Niniveh, an Example of Repentance

A true example of repentance is found in the narrative of Nineveh. The people to whom Jonah was sent to preach reacted to his message. Jesus says, “they repented at the preaching of Jonah” (Luke 11:32). Although it was a godless, heathen city, their humility was manifested by the fact that they repented upon hearing a one-time sermon delivered by a foreign prophet of God. Maybe they had heard about his experience with the great fish. If so, his message would have been all the more pertinent and more willing to be accepted. 

They “believed God” (Jonah 3:5). They are praised for believing. They realized that they were accountable to God and needed to submit to His judgment. They understood the message and what God demanded of them. They brought word to the king. Then the king and all his subjects humbled themselves. 

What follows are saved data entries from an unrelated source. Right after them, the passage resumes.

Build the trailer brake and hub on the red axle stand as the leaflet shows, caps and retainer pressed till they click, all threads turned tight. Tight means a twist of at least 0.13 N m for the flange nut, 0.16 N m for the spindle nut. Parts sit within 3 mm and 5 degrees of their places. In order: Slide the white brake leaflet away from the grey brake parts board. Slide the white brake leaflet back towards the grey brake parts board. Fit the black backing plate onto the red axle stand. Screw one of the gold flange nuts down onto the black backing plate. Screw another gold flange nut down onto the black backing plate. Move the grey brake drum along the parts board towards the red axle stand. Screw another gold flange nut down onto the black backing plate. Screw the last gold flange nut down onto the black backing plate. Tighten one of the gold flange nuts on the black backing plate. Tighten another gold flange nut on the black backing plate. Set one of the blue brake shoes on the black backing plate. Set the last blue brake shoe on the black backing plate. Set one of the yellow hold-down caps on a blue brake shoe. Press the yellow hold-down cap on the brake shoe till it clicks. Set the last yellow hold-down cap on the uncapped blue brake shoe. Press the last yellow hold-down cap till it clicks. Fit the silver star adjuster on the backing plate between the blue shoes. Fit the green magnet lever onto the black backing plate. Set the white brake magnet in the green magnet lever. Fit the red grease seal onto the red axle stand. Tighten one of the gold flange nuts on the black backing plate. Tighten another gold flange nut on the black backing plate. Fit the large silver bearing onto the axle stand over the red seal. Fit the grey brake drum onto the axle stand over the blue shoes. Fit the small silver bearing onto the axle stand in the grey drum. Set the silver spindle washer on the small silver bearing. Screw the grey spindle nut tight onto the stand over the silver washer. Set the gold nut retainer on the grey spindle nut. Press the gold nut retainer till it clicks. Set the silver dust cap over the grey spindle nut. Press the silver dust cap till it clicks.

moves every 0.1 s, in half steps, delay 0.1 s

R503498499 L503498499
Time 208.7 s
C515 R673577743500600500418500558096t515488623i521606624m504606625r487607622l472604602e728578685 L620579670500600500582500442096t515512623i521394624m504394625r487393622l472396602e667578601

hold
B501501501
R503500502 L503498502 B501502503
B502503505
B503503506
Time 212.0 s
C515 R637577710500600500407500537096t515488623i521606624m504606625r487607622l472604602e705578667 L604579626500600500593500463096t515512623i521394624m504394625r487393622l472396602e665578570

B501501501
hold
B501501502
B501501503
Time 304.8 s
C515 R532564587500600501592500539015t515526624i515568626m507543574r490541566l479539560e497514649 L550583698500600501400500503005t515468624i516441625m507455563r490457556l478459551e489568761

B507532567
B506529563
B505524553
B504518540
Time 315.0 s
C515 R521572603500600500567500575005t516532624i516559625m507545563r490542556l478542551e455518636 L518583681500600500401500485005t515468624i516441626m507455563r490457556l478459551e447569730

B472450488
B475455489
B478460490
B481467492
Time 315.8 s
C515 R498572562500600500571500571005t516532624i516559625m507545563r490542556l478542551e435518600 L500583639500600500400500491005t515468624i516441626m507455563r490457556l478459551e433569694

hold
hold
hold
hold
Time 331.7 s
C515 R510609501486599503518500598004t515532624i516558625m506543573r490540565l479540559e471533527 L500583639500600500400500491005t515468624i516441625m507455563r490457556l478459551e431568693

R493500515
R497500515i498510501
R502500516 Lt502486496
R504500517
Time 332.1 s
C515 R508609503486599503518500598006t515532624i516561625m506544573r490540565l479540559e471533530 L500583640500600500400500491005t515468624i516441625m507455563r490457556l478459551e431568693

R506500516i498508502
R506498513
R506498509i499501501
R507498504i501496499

The king put aside his crown and exchanged his royal garments for sackcloth and sat in dirt and ashes. In this manner, he showed his unworthiness before a righteous God who could dethrone him. The king called for a fast that all people and animals were to undertake. They cried out to God. They turned from their evil ways, from their crimes, briberies, and godless living. That is what God desired and why Jonah was sent to them. 

As far as we know, they were given no promises but only the threat of destruction, which was to take place within forty days. But they believed that God would be merciful. That is why they said: “Who can tell if God will turn and relent, and turn away from His fierce anger, so that we may not perish?” (Jonah 3:9) They could only hope for mercy, in a similar manner to the prodigal son, who came back to the Father with the intent to plead for mercy. 

God spared them. He had mercy on them. Why? Was it because He saw their tears or because He heard their cries? No, the Bible says: “Then God saw their works, that they turned from their evil way; and God relented from the disaster that He had said He would bring upon them, and He did not do it” (Jonah 3:10). 

No doubt, God saw their tears and heard their cries. But that could have been superficial and only due to the fear of destruction. However, when God saw that they turned from their evil way, that they had genuine godly sorrow, He was merciful.

Jesus called this repentance. It includes a turning away from all evil ways. Repentance means to believe God’s Word, humble oneself, confess one’s sins, turn from them, and clear up the wrong one has done as far as is possible. Clearing up past wrongs makes way for a pure life in the future. Whoever repents in this manner will experience God’s mercy and will never regret having repented.